The exact same thing happens in foo2. The memory is allocated, stored in p, which is a copy of the pointer passed in. When the code returns, the original pointer retains its original value.

By passing the address of a pointer (&ptr) to foo1, we can modify the ORIGINAL pointer, and thus pass the address of the allocation back to the caller of foo1.

Of course, when there is no reference back to the originally allocated memory, as is the case after a call to foo2, it is called a memory leak - generally considered a bad thing.

Answer 6

Passing a pointer to value: A copy of the pointer(i.e. address of the value) is made in the function(on the stack frame). This allows you to modify the value.

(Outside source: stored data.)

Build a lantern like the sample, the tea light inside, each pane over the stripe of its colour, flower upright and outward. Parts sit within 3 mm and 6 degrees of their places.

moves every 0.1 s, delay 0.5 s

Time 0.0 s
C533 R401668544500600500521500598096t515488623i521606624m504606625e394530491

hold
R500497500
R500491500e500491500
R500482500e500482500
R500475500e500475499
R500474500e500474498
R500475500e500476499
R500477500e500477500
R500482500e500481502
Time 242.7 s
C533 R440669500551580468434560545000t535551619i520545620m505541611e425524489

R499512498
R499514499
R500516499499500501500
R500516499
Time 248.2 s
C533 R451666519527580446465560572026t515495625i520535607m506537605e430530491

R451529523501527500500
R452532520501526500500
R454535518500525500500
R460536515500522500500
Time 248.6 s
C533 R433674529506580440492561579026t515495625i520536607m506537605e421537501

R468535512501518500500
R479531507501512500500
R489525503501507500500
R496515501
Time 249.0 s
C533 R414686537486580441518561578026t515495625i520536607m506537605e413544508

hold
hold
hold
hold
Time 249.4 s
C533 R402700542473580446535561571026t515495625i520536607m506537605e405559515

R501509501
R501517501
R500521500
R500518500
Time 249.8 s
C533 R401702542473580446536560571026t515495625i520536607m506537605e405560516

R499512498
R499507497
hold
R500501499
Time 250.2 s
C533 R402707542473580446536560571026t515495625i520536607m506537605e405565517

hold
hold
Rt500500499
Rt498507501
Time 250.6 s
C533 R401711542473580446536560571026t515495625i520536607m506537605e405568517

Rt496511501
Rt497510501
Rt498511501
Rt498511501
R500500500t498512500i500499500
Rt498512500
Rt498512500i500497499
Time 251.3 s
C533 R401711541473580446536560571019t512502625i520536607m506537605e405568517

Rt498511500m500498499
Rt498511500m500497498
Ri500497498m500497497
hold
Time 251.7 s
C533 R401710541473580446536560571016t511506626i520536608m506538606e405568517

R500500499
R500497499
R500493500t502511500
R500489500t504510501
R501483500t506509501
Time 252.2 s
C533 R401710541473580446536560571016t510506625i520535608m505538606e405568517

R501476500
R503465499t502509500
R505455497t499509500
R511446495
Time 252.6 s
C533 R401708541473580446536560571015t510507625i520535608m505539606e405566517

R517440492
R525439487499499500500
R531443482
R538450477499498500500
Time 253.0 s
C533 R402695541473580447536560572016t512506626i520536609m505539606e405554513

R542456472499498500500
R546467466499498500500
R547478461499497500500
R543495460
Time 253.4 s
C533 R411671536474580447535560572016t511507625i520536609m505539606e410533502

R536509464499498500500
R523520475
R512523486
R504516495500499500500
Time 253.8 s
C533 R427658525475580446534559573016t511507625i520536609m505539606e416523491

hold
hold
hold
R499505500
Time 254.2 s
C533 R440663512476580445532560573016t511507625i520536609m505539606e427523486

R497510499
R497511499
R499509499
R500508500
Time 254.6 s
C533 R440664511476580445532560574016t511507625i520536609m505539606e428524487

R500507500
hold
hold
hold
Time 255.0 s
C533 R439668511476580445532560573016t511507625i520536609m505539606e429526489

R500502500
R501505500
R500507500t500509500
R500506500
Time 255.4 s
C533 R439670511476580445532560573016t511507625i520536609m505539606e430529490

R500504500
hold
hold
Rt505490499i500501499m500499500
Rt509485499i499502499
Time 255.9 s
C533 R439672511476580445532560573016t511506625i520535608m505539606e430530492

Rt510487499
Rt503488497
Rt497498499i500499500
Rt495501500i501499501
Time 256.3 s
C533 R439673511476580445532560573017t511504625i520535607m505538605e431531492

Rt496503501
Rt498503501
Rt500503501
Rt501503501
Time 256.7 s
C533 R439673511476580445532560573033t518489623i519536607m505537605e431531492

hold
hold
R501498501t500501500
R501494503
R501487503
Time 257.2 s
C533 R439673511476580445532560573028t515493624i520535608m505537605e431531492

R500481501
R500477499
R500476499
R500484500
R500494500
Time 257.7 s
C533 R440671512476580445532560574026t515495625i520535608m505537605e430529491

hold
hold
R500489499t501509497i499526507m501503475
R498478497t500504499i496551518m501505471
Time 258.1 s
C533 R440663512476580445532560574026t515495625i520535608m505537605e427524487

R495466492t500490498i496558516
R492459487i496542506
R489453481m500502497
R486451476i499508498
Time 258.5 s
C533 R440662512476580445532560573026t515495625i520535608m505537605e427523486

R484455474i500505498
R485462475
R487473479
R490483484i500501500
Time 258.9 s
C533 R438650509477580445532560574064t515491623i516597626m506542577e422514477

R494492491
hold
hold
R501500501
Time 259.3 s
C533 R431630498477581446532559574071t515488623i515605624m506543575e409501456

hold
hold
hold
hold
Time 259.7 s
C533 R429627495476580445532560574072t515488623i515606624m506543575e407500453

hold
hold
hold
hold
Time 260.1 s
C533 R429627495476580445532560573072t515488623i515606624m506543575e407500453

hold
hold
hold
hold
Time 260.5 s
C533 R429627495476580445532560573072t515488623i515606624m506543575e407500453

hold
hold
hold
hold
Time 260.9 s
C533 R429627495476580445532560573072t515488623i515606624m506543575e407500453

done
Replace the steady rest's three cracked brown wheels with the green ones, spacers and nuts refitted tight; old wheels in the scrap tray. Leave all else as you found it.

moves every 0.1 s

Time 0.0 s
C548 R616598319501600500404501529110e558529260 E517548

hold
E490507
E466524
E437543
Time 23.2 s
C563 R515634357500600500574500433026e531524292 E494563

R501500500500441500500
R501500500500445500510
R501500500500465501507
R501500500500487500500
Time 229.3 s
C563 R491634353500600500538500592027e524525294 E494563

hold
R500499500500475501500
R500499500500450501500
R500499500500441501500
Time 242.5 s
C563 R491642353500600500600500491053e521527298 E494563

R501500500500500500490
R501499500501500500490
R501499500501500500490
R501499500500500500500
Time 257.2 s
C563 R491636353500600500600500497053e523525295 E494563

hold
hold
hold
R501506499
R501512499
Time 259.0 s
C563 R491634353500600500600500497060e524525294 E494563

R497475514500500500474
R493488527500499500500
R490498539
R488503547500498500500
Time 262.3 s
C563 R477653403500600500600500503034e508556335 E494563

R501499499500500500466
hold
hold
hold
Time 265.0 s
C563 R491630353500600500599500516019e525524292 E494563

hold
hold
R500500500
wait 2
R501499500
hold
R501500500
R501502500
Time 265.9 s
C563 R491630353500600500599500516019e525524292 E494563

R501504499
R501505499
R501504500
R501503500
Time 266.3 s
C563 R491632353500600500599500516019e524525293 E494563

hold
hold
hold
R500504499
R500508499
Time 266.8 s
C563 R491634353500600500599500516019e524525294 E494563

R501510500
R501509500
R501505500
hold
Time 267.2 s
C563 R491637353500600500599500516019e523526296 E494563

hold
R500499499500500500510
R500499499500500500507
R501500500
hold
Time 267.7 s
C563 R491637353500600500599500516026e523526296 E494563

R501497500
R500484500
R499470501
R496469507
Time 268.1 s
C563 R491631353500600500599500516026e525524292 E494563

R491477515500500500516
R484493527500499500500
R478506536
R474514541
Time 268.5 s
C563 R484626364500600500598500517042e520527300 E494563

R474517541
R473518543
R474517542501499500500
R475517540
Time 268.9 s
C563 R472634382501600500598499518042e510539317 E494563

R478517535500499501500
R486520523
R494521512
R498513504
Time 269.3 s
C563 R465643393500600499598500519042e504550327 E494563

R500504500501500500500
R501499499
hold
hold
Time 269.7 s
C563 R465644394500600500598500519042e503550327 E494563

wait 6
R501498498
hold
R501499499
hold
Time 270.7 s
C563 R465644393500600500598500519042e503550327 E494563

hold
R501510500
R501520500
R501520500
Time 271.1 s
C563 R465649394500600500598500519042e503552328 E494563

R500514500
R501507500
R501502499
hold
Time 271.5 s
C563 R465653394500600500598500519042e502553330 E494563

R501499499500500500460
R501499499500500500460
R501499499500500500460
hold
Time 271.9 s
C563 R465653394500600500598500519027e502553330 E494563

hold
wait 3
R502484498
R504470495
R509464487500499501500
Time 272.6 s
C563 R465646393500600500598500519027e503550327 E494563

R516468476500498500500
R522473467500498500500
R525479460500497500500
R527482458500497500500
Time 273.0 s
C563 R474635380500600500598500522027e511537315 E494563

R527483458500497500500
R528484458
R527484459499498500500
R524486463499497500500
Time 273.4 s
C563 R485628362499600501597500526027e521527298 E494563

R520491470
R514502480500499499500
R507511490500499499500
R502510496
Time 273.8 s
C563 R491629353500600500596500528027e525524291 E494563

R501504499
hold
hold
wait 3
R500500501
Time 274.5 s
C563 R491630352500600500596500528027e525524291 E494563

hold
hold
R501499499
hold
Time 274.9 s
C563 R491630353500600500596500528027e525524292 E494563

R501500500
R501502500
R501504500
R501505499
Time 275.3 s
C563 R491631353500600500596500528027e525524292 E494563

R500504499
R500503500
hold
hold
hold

Passing a pointer to a pointer: A copy of the pointer to a pointer(i.e. address of the pointer which in turn points to the value) is made in the function(on the stack frame). This allows you to modify the value as well as the pointer to this value.

The memory allocated using malloc, calloc, realloc and new resided on the heap which means that it exists even after a function returns(stack frame destroyed).

void foo2(int *p) {
    p = (int *) malloc(100);  // caller cannot get the memory
}

However, since the pointer p is lost after the function is returned, this memory cannot be accessed and will result in a leak.

Answer 7

As behaviour of all arguments is the same as local variables (they are passed by value), you can not modify pointer passed by value.

So in foo2() you allocate memory, but you can not use it outside the function, as you actually modify local variable.

The foo() function actually modifies the value pointed by **p, so pointer passed to function will be updated.